Brexit is real and hasn’t gone away, and new UK trade deals loom with very real impacts for Irish agriculture, despite what An Taisce would have you believe.

Any comprehensive, accountable analysis of external threats to the Irish economy will include the huge impact of the June 2016 UK vote to leave the EU and the single market.

Indeed a significant number of government initiated reports from the Central Bank, Economic and Social Research Institute (ESRI), Enterprise Ireland, Teagasc and other state bodies, clearly spelt out the significant detrimental impact of Brexit on Irish agriculture.

This impact relates to Irish cheddar cheese manufacturers and boneless beef exporters to the UK in particular.

Trade and diversification

What these reports universally emphasised was the need for the agri-sector to prioritise trade and product diversification investments.

We have had a number of reminders in recent days that a very significant element of the Brexit threat to Irish agriculture comes from the UK engaging in bilateral trade deals, which facilitate increased imports of food from cheaper lower cost regions to the UK.

This threatens displacement of Irish exports to the UK, both in price and quantum.

The proposed UK / Australia deal currently being negotiated, with its core formula of zero for zero tariffs, has significant implications in terms of increasing the volume of beef exported from Australia to the UK at lower prices, and displacing Irish beef in the UK market.

New Zealand waits next in line. New Zealand is engaged in its own Free Trade Agreement (FTA) negotiations with the UK, with the next round of talks scheduled for June and July.

In the case of New Zealand, the impact of a zero for zero deal would be even more significant and affect not just beef, but the dairy and sheepmeat sectors also.

Brexit is going nowhere

There are no shocks here, either in terms of the magnitude of Brexit impacts or the need for urgent action.

All the more remarkable though that the environmental lobby and An Taisce have written Brexit out of the plot as far as they are concerned.

In their ongoing diatribe against Irish agriculture, An Taisce completely dismisses Brexit as a challenge being addressed by cheese diversification investments in the dairy sector.

An Taisce suggests instead that these investments, which the organisation is currently blocking, don’t represent a market diversification strategy / bulwark against Brexit price and income threats.

Instead it believes it is a cunning attempt by outsiders to site investments in Ireland, that would not be allowed to go ahead in their respective native countries.

This notion of naive Irish and perfidious foreigners is, however, turned on its head when it is pointed out to the environmental lobby, that increasing demand for Irish dairy and meat products globally, is a reflection of global consumers choosing Ireland because they perceive that we have very high standards in sustainable food production.

Origin Green

‘Not at all’, we are told… These poor foreigners have been greenwashed by Irish cuteness and Origin Green.

Well which is it? Cute ‘hoor’ Irish or exploitative foreign capitalists?

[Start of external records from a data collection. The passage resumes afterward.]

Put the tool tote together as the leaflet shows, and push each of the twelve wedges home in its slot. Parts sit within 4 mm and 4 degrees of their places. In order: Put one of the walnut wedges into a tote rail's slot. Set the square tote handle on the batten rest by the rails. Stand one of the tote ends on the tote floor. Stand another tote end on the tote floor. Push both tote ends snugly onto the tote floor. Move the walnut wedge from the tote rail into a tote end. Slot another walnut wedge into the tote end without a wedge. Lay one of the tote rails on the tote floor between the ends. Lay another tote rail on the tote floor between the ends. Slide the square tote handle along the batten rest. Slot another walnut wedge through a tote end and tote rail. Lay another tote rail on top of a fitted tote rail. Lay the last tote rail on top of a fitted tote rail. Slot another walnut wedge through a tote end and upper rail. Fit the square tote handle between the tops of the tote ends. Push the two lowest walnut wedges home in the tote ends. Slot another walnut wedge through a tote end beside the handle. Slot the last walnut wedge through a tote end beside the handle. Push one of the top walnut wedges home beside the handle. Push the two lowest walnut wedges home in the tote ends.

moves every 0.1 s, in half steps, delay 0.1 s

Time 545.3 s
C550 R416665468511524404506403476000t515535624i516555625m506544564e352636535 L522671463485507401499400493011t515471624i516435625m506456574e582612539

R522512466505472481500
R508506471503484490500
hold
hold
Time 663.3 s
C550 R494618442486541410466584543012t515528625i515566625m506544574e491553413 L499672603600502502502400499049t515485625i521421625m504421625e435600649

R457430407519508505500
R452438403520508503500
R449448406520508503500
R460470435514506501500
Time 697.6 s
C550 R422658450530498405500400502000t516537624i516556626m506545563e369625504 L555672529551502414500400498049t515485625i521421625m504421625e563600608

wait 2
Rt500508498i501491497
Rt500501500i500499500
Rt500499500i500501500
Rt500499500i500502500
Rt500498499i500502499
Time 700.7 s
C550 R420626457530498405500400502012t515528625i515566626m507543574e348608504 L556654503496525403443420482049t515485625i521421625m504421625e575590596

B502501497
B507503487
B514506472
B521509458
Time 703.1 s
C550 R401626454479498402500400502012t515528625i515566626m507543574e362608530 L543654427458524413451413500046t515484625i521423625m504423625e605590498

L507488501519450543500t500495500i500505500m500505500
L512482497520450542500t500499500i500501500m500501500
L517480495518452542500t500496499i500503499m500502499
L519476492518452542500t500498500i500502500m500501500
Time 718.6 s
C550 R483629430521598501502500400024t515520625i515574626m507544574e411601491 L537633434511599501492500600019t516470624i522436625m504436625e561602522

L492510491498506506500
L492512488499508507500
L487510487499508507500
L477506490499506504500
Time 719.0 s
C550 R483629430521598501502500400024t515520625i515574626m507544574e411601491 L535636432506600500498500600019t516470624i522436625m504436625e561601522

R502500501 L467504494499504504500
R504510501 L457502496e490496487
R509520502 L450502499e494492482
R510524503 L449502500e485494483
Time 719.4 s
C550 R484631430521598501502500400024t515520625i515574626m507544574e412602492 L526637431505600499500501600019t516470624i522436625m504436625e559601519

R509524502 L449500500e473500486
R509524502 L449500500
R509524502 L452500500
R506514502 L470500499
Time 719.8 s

And where does foreign direct investment (FDI), which accounts for a huge chunk of Irish Gross Domestic Product (GDP), in all its pomp, fit into this conspiracy theory?

This reality-denying, confabulated nonsense or ‘flip-flopism’ surely underscores why self-anointed special interest groups, while entitled to a voice, are not entitled to a veto.

Lack of consideration for Brexit

To dismiss, as An Taisce constantly does, the biggest challenge to the Irish economy and Irish agri-sector of recent times – Brexit – smacks of extreme prejudice and a faint grasp of reality.

In the real world, from the date of the UK vote in June 2016, a range of Irish economy analyses highlighted the huge vulnerability of the dairy sector to Brexit, because of our dependence on the UK cheddar market.

A deeper analysis of the issue showed Ireland making approximately 200,000t of cheddar annually for the UK market, using approximately 2.2 billion litres of milk.

Over the next couple of years, a number of Irish dairy companies worked tirelessly in conjunction with state agencies, to construct cheese diversification projects, all involving the use of the existing Irish milk pool to make alternative cheese varieties such as Mozzarella (two projects), Dutch cheese and Norwegian Jarlsberg.

To characterise these Brexit diversification projects as “an overspill of dairy production in the wake of the lifting of quotas“, according to An Taisce, is mis-characterisation and a myth.

It ignores the very real impact of Brexit and its consequent trade and product diversification imperatives, including the trade discussions taking place this very week between the UK and Australia and the talks later this year between New Zealand and UK.

Brexit remains a real threat

In the real world, the Irish dairy sector has shown a capability and accountability in finding and executing cheese diversification projects in response to the real challenge of Brexit.

Brexit is real and is happening and must be responded too.

Blocking trade diversification responses to Brexit has real impact on jobs and incomes. Nonsensical conspiracy theories are not a response.